Description of problem: Getting message, "Prometheus could not scrape fluentd for more than 10m." Version-Release number of selected component (if applicable): 4.7.34 How reproducible: Unconfirmed Additional info: Customer set label openshift.io/cluster-monitoring: "true" set but still that error is not clearing.
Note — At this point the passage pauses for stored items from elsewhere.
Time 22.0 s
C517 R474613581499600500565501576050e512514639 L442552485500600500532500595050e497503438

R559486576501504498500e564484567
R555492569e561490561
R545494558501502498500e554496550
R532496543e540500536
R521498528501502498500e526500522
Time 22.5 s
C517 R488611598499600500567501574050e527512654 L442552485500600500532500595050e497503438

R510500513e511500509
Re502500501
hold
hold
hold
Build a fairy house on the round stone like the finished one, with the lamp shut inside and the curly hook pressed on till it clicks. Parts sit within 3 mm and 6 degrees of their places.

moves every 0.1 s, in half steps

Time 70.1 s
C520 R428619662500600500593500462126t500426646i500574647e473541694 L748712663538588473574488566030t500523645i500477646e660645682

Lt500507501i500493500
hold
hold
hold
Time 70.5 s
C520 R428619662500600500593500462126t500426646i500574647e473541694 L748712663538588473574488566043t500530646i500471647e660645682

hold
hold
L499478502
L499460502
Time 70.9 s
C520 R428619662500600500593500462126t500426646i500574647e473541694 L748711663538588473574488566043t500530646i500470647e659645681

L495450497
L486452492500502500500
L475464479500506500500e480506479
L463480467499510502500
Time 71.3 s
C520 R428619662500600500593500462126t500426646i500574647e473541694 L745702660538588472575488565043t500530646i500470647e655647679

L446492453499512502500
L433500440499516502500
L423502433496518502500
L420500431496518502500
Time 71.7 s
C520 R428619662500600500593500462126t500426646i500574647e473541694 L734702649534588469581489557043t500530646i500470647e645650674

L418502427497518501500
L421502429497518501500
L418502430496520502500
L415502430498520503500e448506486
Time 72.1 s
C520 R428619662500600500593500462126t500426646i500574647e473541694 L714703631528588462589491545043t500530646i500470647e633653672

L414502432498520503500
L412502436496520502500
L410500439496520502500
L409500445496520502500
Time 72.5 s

The prometheus pods are noting this error on repeat: 2021-10-31T03:05:06.385693354Z level=error ts=2021-10-31T03:05:06.385Z caller=klog.go:96 component=k8s_client_runtime func=ErrorDepth msg="github.com/prometheus/prometheus/discovery/kubernetes/kubernetes.go:428: Failed to watch *v1.Pod: failed to list *v1.Pod: pods is forbidden: User \"system:serviceaccount:openshift-monitoring:prometheus-k8s\" cannot list resource \"pods\" in API group \"\" in the namespace \"openshift-logging\"" 2021-10-31T03:05:08.607296440Z level=error ts=2021-10-31T03:05:08.607Z caller=klog.go:96 component=k8s_client_runtime func=ErrorDepth msg="github.com/prometheus/prometheus/discovery/kubernetes/kubernetes.go:427: Failed to watch *v1.Service: failed to list *v1.Service: services is forbidden: User \"system:serviceaccount:openshift-monitoring:prometheus-k8s\" cannot list resource \"services\" in API group \"\" in the namespace \"openshift-logging\"" 2021-10-31T03:05:31.197590776Z level=error ts=2021-10-31T03:05:31.197Z caller=klog.go:96 component=k8s_client_runtime func=ErrorDepth msg="github.com/prometheus/prometheus/discovery/kubernetes/kubernetes.go:426: Failed to watch *v1.Endpoints: failed to list *v1.Endpoints: endpoints is forbidden: User \"system:serviceaccount:openshift-monitoring:prometheus-k8s\" cannot list resource \"endpoints\" in API group \"\" in the namespace \"openshift-logging\"" We found a similar bug from an older version: https://bugzilla.redhat.com/show_bug.cgi?id=1774907 Using diagnostic steps from that bug: # token=`oc -n openshift-monitoring sa get-token prometheus-k8s` # oc auth can-i list endpoints -n openshift-logging --token $token # oc auth can-i list endpoints -n openshift-logging --token $token # oc auth can-i list endpoints -n openshift-logging --token $token # oc auth can-i list endpoints -n openshift-logging --token $token # oc auth can-i list endpoints -n openshift-logging --token $token # oc auth can-i list endpoints -n openshift-logging --token $token These all result "no". I suspect something has failed to set the proper rolebindings for prometheus-k8s. Are there roles that should be added? Can they be added manually?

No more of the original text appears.